Blood pressure drug slows aortic dilatation in Marfan syndrome
“Our finding of reduced aortic dilatation with irbesartan, over and above standard medical therapy, suggests an important clinical effect that may prevent complications and ultimately delay or obviate the need for surgical intervention in patients with Marfan syndrome,” said Dr Mullen.
The finding of reduced aortic dilatation with irbesartan, over and above standard medical therapy, suggested an important clinical effect that may prevent complications and ultimately delay or avoid the need for surgical intervention in patients with Marfan syndrome.

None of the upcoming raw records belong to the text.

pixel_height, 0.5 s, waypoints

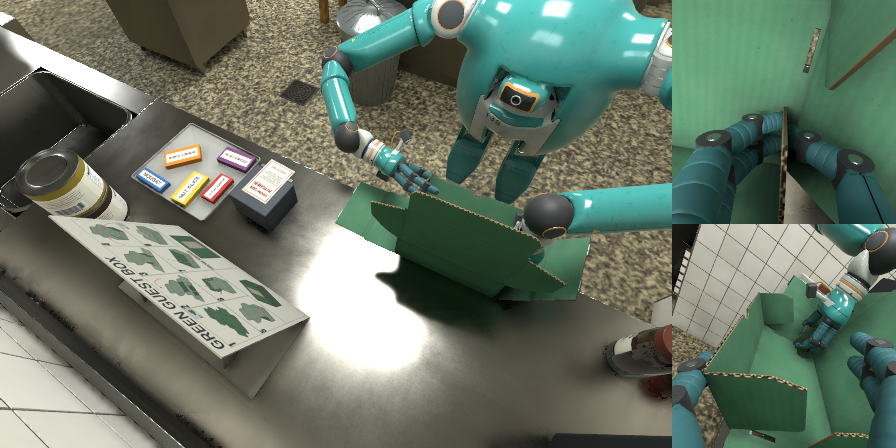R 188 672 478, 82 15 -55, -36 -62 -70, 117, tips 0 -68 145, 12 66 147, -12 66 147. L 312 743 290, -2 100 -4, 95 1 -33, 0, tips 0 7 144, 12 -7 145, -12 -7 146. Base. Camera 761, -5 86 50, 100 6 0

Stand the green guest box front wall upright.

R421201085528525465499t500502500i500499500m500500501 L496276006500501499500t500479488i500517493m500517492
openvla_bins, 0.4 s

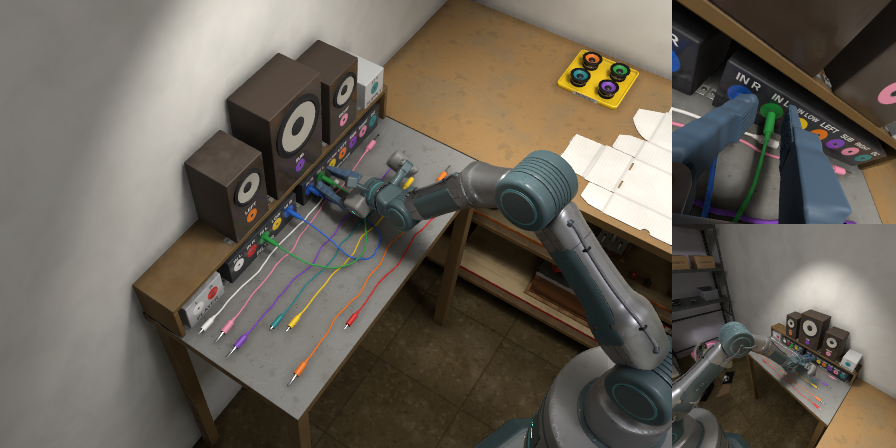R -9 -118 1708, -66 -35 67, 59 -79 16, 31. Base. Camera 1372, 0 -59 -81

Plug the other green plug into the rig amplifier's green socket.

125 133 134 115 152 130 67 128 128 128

Children and young adults with Marfan syndrome exhibited a slower rate of enlargement or dilatation of the aorta after receiving a drug to lower blood pressure, revealed research presented recently at the European Society of Cardiology (ESC) Congress.
The inherited condition Marfan syndrome affects one in 5,000–10,000 people, causing the elastic fibres in the body to become too stretchy, and patients may have very long arms and legs. The body’s main artery, the aorta, progressively enlarges, which may lead to tears, rupture, and death. To protect sufferers, surgery to replace the aortic root may be performed when dilatation reaches 4.5 – 5 cm. Consequently, slowing aortic dilatation in Marfan syndrome is an important treatment objective.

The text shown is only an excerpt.